The following hours were a blur. My daughter had shattered one arm and both dislocated and broken the other. She had emergency surgery that night. My husband and I were worried sick, but also couldn’t help being grateful that she didn’t injure her head or spine, like another local gymnast who had been paralyzed by a fall the year before.

When the news that Simone Biles had pulled out of the Olympics reverberated around the world, I was reminded of that anxious night in the hospital. Biles cited a “bad case of the twisties,” a term used by gymnasts to refer to getting lost in the air. It’s a mind-body disconnect that can happen due to fatigue and stress, mental or physical — and it can lead to injuries.

When my daughter fell, she was doing a level seven move she’d done hundreds of times before. She thinks, looking back, that it happened because she was tired and stressed. She lost herself in the air. The hours of gymnastics practice plus the pressures of school were wearing on her, and she hadn’t been sleeping well because she was anxious about her state-level competition, which was to take place the day after her accident.

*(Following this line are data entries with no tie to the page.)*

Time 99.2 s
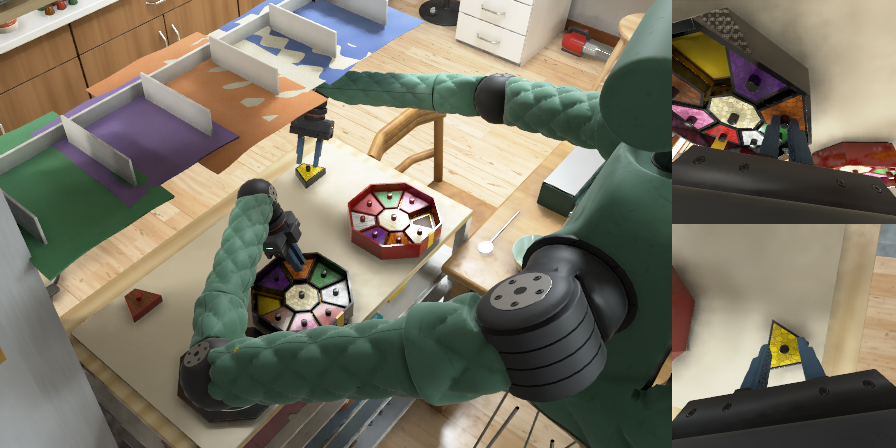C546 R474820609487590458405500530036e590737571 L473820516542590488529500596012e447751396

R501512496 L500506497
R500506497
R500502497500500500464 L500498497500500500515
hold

Our family got nothing but support after her injury, and no one pushed her to go back to competition. Of course, unlike Biles, my daughter’s injury was physical, not mental. And our gymnast didn’t have the whole world watching and questioning her every move. But if her mental strain caused her physical injury, then isn’t mental health just as important as physical health? 

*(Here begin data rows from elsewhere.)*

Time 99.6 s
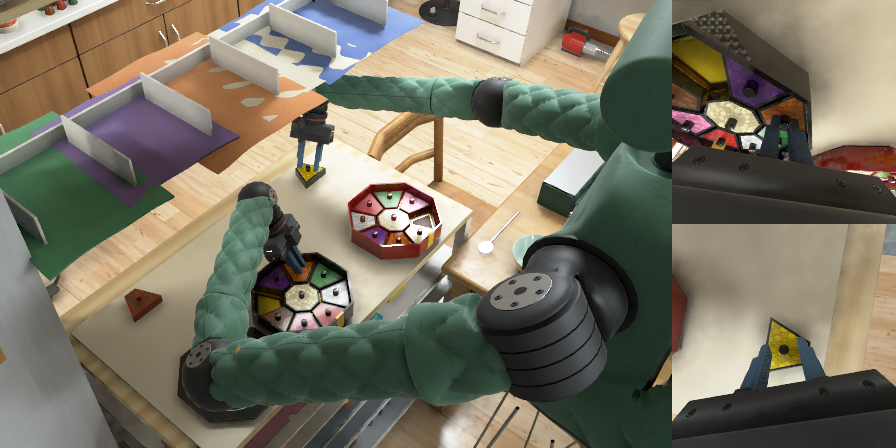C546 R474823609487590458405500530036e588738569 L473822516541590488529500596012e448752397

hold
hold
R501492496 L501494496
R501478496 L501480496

Most of the public was supportive of Biles’s decision, but a few people seemed to think that she should have continued on, as when Kerri Strug vaulted on an injured foot at the 1996 Olympics. Some said that Biles' mental health wasn’t a valid reason for stepping back. Yet, as many elite gymnasts have pointed out, getting lost in the air doing skills at Biles’s level could result in falls that can result in devastating injuries, and even death.

What Biles did is much more important than winning. 

What is sad is that Biles shouldn’t have had to explain herself. She is a human being, not a robot programmed to win medals for her country. The stress on elite athletes is immense and is intensified by social media and 24-hour news coverage. To perform at this high level requires intense concentration and being in the right headspace. Even the smallest distraction can detract from performance, whether the result is a dangerous fall or a low score.

My daughter healed well, and after a year off, she even went back to gymnastics — but she chose a much less intense version of competition called Xcel, which had fewer hours of practice and a much more relaxed vibe. It was hard for my husband and me to allow her to return to the gym, but it was her choice. She wanted to face her fears, and she missed the sport. But she didn’t want to get as stressed as she had been before, and with Xcel, gymnastics became fun again. After doing the Xcel program for a season, she left gymnastics for other activities.

My daughter learned an important lesson in the hardest way — of knowing when to stop.  

What Biles did is much more important than winning: She showed the world that even the best of us need to take care of ourselves both mentally and physically. I hope that her act of courage will be the beginning of a new way of training athletes to know themselves better, in mind, body and spirit.